Да, из всех укромных местечек, коими так богаты трурские чащобы, я выбрал для тайника едва ли не самое близкое к своему маленькому свежевыкошенному участку. Хуже и придумать-то было нельзя. Любой охотник, забредший на эту тропу (а такое случалось по нескольку раз за год), мог определить характер выращиваемой здесь культуры и посвятить некоторое время изучению окрестностей. Камень, прикрывающий яму с моим сундучком, был замаскирован только слоем почвы в дюйм толщиной да небольшим количеством как следует утоптанного мха.
Но я дорожил именно этим местом. Я хотел, чтобы мой урожай хранился близ своего родного поля. В тюрьме нас кормили продуктами, доставленными на кораблях из недр самых крупных пищевых корпораций Америки, и там не было ни кусочка, который не побывал бы в пластиковой обертке, картонном пакете или банке. Если сложить расстояния от фермы до пищеобрабатывающей фабрики и оттуда до нас, то, по моей прикидке, средний путь, проделанный этими продуктами, оказывался равным двум тысячам миль. И я изобрел панацею от мировых бед: пусть всякий кормится лишь тем, что выросло от его дома на расстоянии, которое можно покрыть за один день с этим урожаем за плечами. Любопытная идея. Скоро я перестал искать способы ее претворения в жизнь. Однако уважение к родине моей конопли укоренилось во мне крепко. Подобно вину, что выдерживается в тени произведшей его на свет лозы, моя Мери-Джейн должна храниться поблизости от земли, что выпестовала ее.

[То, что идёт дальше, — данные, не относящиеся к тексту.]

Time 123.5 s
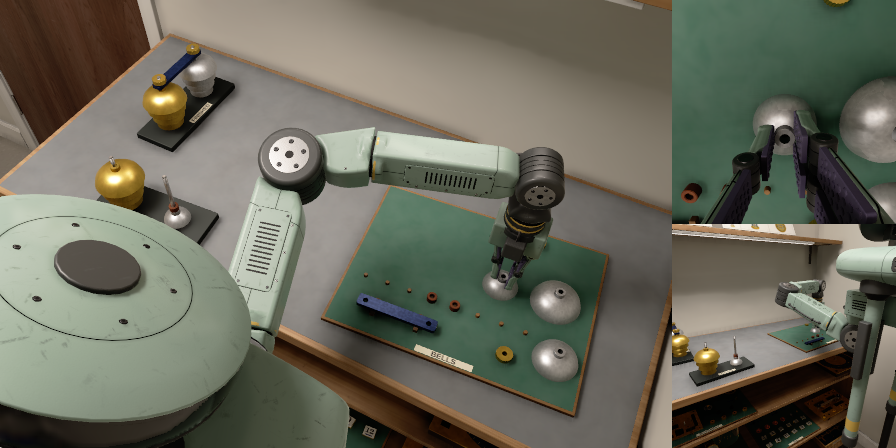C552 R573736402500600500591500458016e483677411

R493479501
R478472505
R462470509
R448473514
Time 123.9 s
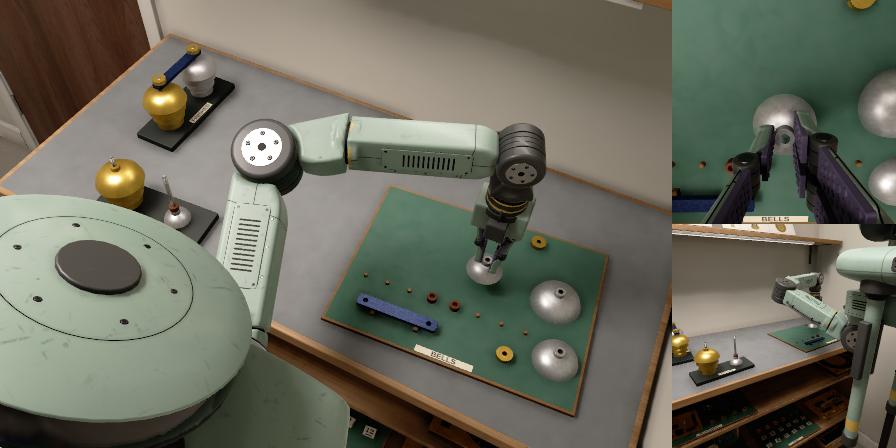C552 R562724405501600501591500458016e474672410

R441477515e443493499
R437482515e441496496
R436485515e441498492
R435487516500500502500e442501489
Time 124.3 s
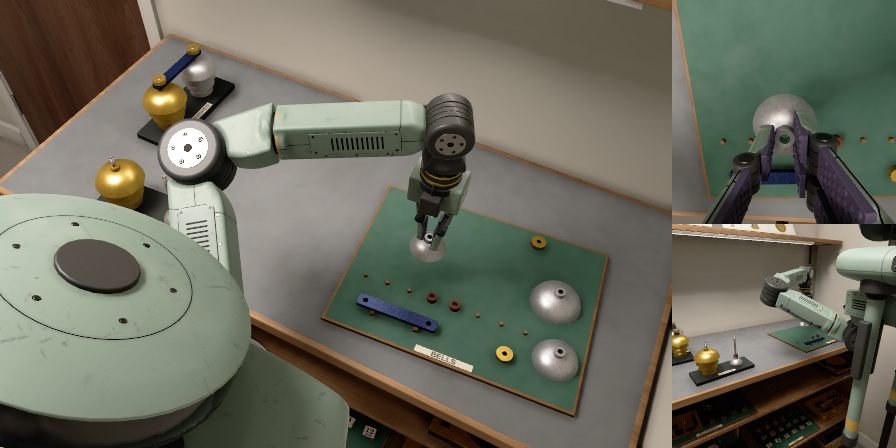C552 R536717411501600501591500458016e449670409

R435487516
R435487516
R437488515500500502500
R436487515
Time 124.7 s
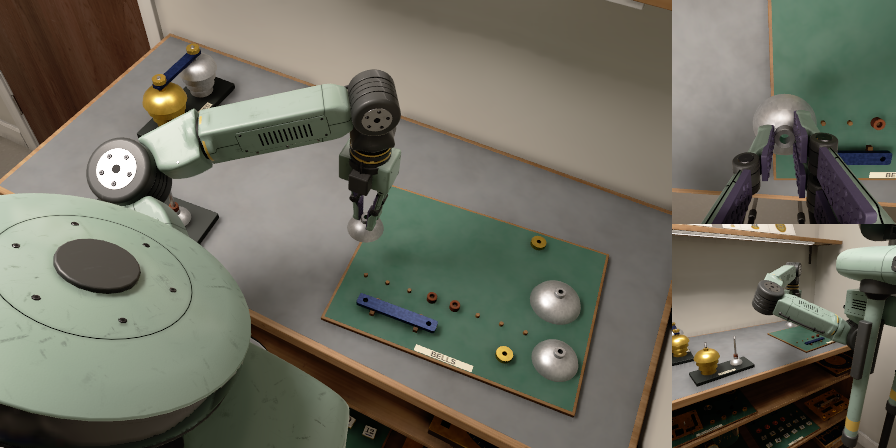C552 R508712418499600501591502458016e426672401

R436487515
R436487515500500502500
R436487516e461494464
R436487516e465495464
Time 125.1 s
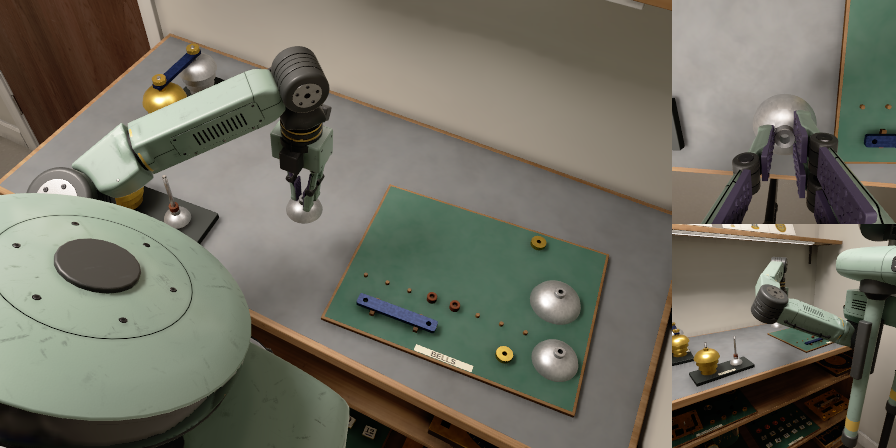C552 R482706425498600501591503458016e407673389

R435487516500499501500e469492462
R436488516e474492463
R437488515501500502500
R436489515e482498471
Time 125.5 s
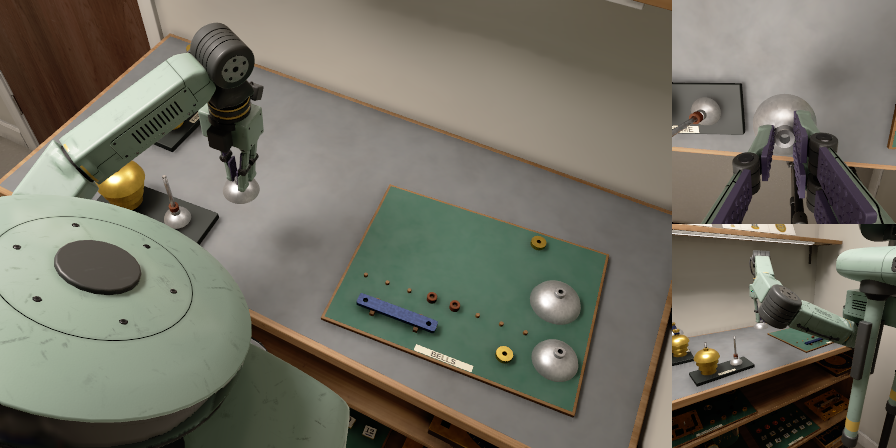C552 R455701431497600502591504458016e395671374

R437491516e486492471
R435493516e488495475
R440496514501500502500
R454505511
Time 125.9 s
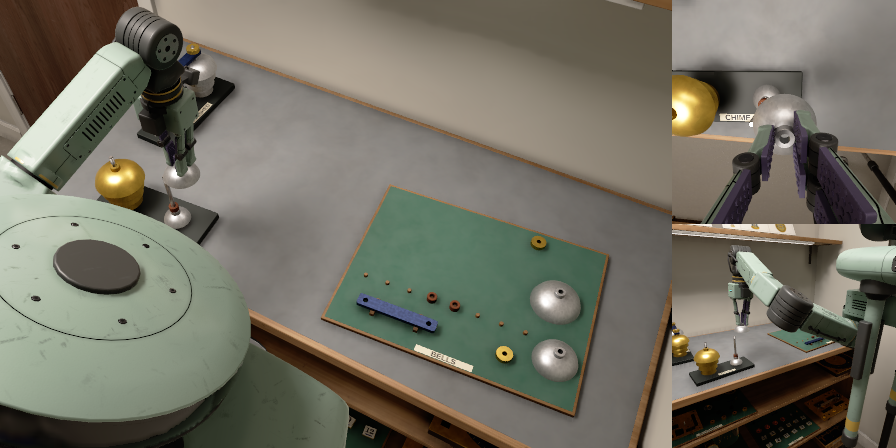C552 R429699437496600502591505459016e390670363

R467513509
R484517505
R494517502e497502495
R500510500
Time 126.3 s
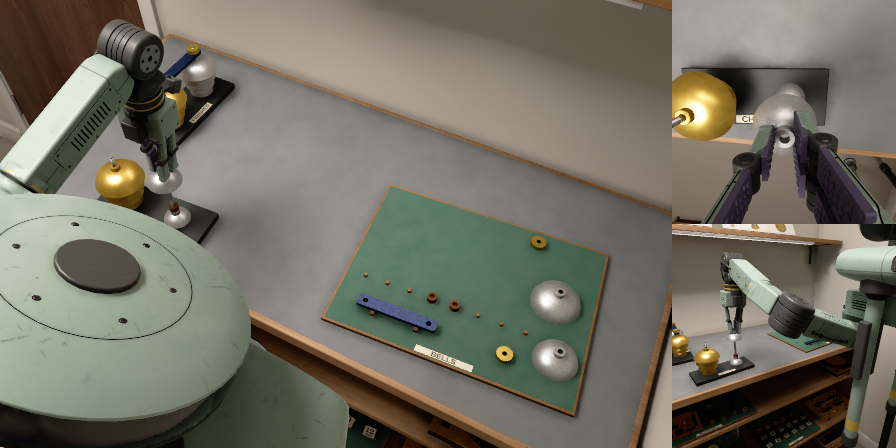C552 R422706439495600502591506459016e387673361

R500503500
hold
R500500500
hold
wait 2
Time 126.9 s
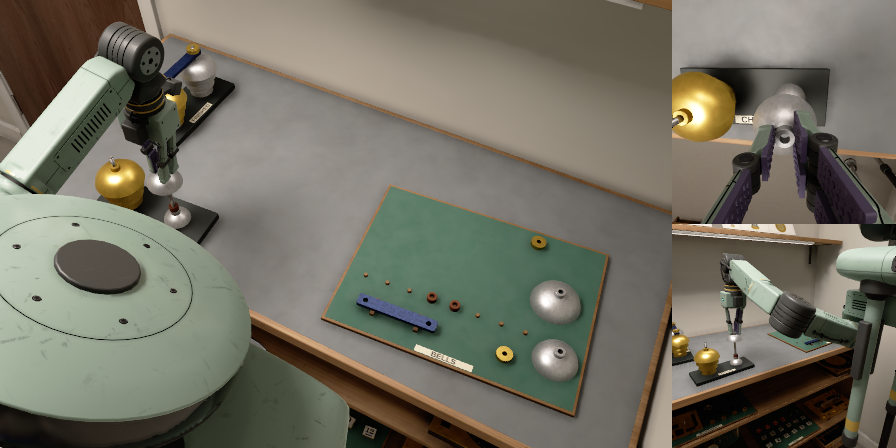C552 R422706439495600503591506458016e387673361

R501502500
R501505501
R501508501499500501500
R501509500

Поэтому при мысли о перевозке своих запасов я испытал прилив добротного, настоящего ужаса – он был сродни страху, с которым я проснулся утром. Конечно, мне нужно было оставить все как есть! Тем не менее я свернул с шоссе на проселочный тракт, который (после одной-двух развилок) должен был привести меня на ту песчаную дорогу в глубине леса. Двигаясь вперед на малой скорости, я начал осознавать, каким испытаниям подверглась сегодня моя способность не терять выдержки. Разве не парадоксальным – с учетом всего происшедшего – выглядел мой апломб в разговоре с Элвином Лютером? В конце концов, откуда взялась моя наколка?
В этот миг я помимо воли притормозил у обочины. Так откуда взялась наколка? Этот вопрос словно впервые пришел мне в голову. Вдруг, без всякого предупреждения, меня чуть не вывернуло, как моего пса.
Могу сказать вам, что, справившись со своим внезапным приступом, я тронулся дальше с абсурдной осторожностью, точно плохой водитель, едва избежавший аварии. Я еле полз.
Так пробирался я по окрестностям Труро в этот холодный день – неужели солнце больше никогда не появится? – и разглядывал лишайник на стволах деревьев, словно его желтые споры могли сообщить мне что-то важное, и провожал глазами синие почтовые ящики вдоль дороги, точно это были сами тюремные охранники, даже остановился у позеленевшей бронзовой стелы на распутье и прочел надпись, сделанную на ней в память о каком-то местном юноше, погибшем в давней войне. Я миновал множество изгородей перед множеством крытых серой дранкой домиков – от дорожек, усыпанных битыми ракушками, веяло морем. Сегодня в лесу был сильный ветер, и стоило мне на секунду затормозить, как я услышал над головой шум, точно по верхушкам деревьев перекатывались волны прибоя. Потом я вновь вынырнул на открытое место и поехал по крутым маленьким холмам, мимо болот, зеленых пятен трясины и бочагов с водой. Я остановился у знакомого колодца на обочине, вылез и заглянул туда, чтобы увидеть уже не раз виденный блеск мха на его дне. Скоро опять пошли леса, и мощеная дорога кончилась. Теперь я медленно продвигался по песчаному проселку, задевая за густую колючую поросль то одним боком «порше», то другим, но горб посередине был таким высоким, что я не отваживался ехать по колее.